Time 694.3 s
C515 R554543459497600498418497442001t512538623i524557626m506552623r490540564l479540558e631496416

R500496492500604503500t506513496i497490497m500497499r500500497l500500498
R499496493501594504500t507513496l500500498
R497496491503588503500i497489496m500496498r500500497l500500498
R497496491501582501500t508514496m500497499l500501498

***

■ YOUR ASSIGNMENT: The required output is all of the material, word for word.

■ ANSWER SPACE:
Time 694.3 s
C515 R554543459497600498418497442001t512538623i524557626m506552623r490540564l479540558e631496416

R500496492500604503500t506513496i497490497m500497499r500500497l500500498
R499496493501594504500t507513496l500500498
R497496491503588503500i497489496m500496498r500500497l500500498
R497496491501582501500t508514496m500497499l500501498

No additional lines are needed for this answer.